RotaRod was performed over 3 days. On day 1, the mice were trained on the RotaRod. Once 3 min at 5 rpm was completed for each mouse, a 3-day accelerating paradigm was started. Over 5 min, the speed was increased from 4 to 40 rpm (1 rpm/8 s). 3 trials per mouse were performed on day 1–3. On day 3 following the accelerating paradigm, the mice were tested with a fixed speed paradigm. The mice were placed on the rod at 5, 10, 15, 20, 25, 30, 35, and 40 rpm for 5 min each time, or until the mouse fell off 3 times at the same speed. An inter-trial break of at least 10 min was used between each speed.
Behavioral experiments were performed by female experimenters at the University of Copenhagen (Denmark), Aarhus University (Denmark), and Heidelberg University (Germany).
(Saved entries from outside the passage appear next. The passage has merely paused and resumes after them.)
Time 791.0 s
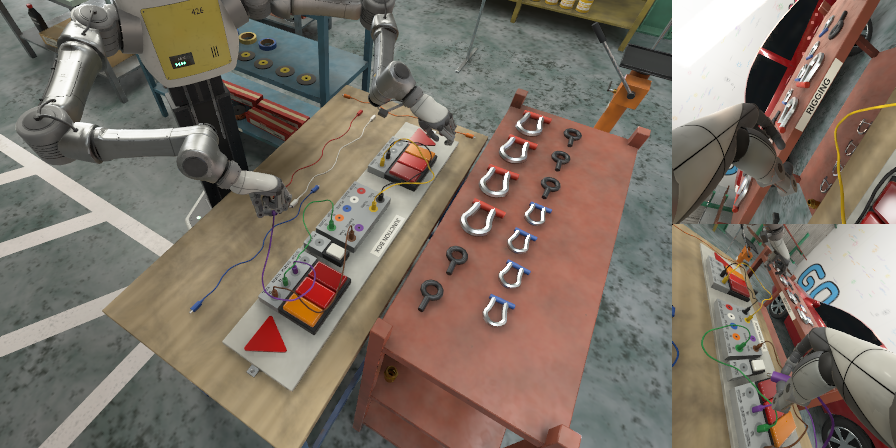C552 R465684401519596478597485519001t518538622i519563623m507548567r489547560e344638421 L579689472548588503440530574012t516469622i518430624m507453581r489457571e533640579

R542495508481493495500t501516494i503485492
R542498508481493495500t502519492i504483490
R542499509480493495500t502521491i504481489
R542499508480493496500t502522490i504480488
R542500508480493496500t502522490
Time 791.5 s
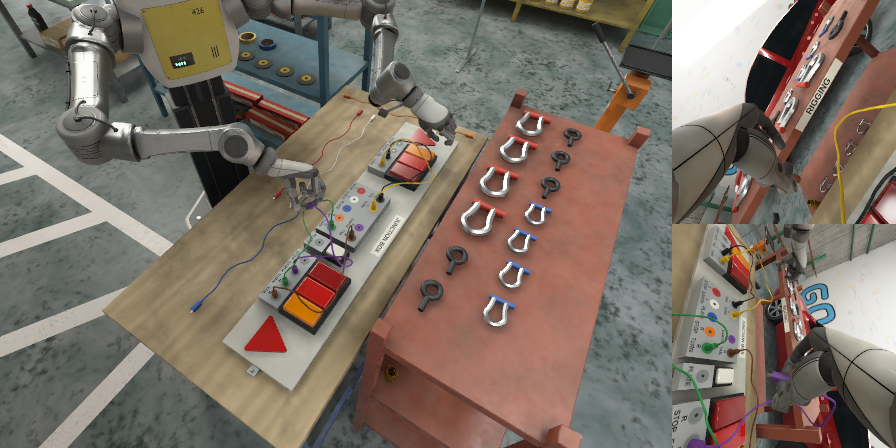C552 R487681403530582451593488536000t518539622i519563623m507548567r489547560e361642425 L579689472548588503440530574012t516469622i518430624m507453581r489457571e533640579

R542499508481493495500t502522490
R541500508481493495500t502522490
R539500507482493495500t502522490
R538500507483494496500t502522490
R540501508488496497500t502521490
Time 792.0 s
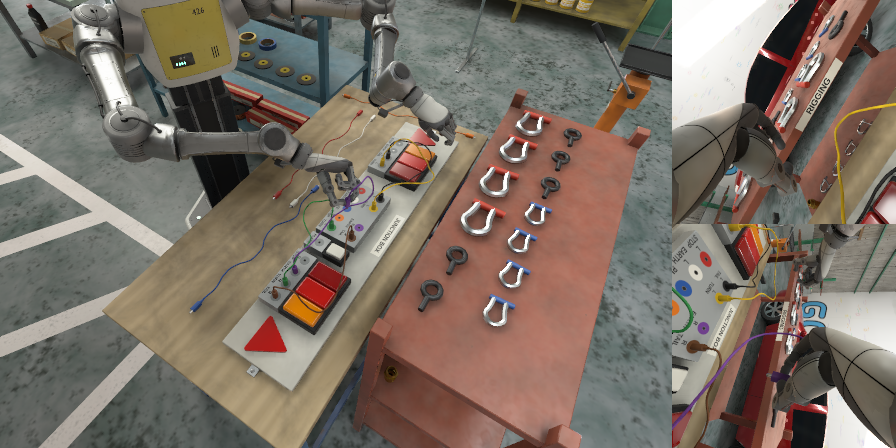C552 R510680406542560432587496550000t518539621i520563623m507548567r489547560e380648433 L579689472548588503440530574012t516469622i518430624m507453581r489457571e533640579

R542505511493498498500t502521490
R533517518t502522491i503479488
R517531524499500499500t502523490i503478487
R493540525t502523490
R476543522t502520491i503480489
The list specifies the study site for each
Figures 1C + 1F: University of Copenhagen.
Figure 3A, 3C and 3D: Aarhus University.
Figure 3B + 3I: University of Copenhagen.
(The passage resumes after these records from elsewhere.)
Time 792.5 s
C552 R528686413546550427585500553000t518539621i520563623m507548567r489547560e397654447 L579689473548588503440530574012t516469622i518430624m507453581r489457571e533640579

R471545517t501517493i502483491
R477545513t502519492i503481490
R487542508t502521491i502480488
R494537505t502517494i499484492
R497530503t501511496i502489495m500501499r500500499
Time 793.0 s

Figure 3E–3H +3J Heidelberg University.
Figure 4A: Heidelberg University.
Figure 4B–4F: University of Copenhagen.
Figure 5A: University of Copenhagen.
Figure 6A: University of Copenhagen.
Figures S2A–S2C: University of Copenhagen.
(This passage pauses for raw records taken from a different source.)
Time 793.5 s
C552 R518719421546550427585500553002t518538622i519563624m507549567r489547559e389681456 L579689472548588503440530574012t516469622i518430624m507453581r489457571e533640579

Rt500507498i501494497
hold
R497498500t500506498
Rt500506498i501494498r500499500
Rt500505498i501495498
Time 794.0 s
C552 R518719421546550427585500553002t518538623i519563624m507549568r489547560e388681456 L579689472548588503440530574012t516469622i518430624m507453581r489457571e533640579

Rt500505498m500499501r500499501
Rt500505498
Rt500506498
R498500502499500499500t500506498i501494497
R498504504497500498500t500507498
Figures S4C and S4D: University of Copenhagen.
Figure S5D: University of Copenhagen.
Figures S6B–S6Q: Heidelberg University.
Figures S7B and S7C: University of Copenhagen.
Statistical details are reported in the figure legends and were computed with GraphPad Prism 9 and 10. One-way ANOVA was used to compare group means between more than two groups, followed by either Dunnett’s multiple comparisons, where groups were compared with controls, or Tukey’s multiple comparisons, where means of every two groups were compared. Two-way ANOVA, or mixed-effect analysis, was used to compare group means when there were two or more variables, followed by either Tukey’s, Holm-Šidák’s, or Dunnett’s multiple comparisons (as noted in the figure legends). Depending on the experimental design, either two-way ANOVA or two-way repeated measures ANOVA was used. One-sample t test was used to compare group means. Survival probability was determined by Log rank (Mantel-Cox) test, whereas cumulative distribution was determined by Kolmogorov-Smirnov (KS) test. All comparisons are two-sided. Statistical significance was determined as ∗p < 0.05, ∗∗p < 0.01, ∗∗∗p < 0.001, ∗∗∗∗p < 0.0001, as indicated in the figures. Results show mean ± SEM, if not otherwise stated. No estimate of power was performed before experiments, but sample sizes were similar to those generally employed in the field.
Data analysis and statistical methods specific for snRNAseq and MS can be found under their respective STAR Methods section.